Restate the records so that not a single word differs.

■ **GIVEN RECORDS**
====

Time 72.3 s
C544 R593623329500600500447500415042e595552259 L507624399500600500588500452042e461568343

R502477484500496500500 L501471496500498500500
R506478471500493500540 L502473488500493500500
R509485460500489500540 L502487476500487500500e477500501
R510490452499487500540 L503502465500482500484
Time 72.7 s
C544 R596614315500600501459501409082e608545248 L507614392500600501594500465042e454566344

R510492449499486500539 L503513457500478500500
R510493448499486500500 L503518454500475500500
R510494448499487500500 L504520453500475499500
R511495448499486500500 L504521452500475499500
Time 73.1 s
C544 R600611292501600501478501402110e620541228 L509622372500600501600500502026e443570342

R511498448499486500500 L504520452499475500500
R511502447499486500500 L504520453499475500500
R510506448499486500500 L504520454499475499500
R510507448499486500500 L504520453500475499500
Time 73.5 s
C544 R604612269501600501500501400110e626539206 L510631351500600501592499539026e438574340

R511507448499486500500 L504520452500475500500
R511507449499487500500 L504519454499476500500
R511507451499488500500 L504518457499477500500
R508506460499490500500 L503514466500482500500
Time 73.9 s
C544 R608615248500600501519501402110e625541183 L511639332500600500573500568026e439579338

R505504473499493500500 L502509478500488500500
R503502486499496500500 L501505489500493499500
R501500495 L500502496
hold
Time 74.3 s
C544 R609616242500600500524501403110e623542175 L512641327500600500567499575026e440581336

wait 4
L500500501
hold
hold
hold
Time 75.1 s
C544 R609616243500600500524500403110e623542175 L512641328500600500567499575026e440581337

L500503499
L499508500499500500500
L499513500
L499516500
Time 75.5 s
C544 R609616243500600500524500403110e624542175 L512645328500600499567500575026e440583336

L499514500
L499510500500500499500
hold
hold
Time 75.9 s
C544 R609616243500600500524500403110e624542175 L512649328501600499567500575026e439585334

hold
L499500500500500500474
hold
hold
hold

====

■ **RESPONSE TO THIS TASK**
Time 72.3 s
C544 R593623329500600500447500415042e595552259 L507624399500600500588500452042e461568343

R502477484500496500500 L501471496500498500500
R506478471500493500540 L502473488500493500500
R509485460500489500540 L502487476500487500500e477500501
R510490452499487500540 L503502465500482500484
Time 72.7 s
C544 R596614315500600501459501409082e608545248 L507614392500600501594500465042e454566344

R510492449499486500539 L503513457500478500500
R510493448499486500500 L503518454500475500500
R510494448499487500500 L504520453500475499500
R511495448499486500500 L504521452500475499500
Time 73.1 s
C544 R600611292501600501478501402110e620541228 L509622372500600501600500502026e443570342

R511498448499486500500 L504520452499475500500
R511502447499486500500 L504520453499475500500
R510506448499486500500 L504520454499475499500
R510507448499486500500 L504520453500475499500
Time 73.5 s
C544 R604612269501600501500501400110e626539206 L510631351500600501592499539026e438574340

R511507448499486500500 L504520452500475500500
R511507449499487500500 L504519454499476500500
R511507451499488500500 L504518457499477500500
R508506460499490500500 L503514466500482500500
Time 73.9 s
C544 R608615248500600501519501402110e625541183 L511639332500600500573500568026e439579338

R505504473499493500500 L502509478500488500500
R503502486499496500500 L501505489500493499500
R501500495 L500502496
hold
Time 74.3 s
C544 R609616242500600500524501403110e623542175 L512641327500600500567499575026e440581336

wait 4
L500500501
hold
hold
hold
Time 75.1 s
C544 R609616243500600500524500403110e623542175 L512641328500600500567499575026e440581337

L500503499
L499508500499500500500
L499513500
L499516500
Time 75.5 s
C544 R609616243500600500524500403110e624542175 L512645328500600499567500575026e440583336

L499514500
L499510500500500499500
hold
hold
Time 75.9 s
C544 R609616243500600500524500403110e624542175 L512649328501600499567500575026e439585334

hold
L499500500500500500474
hold
hold
hold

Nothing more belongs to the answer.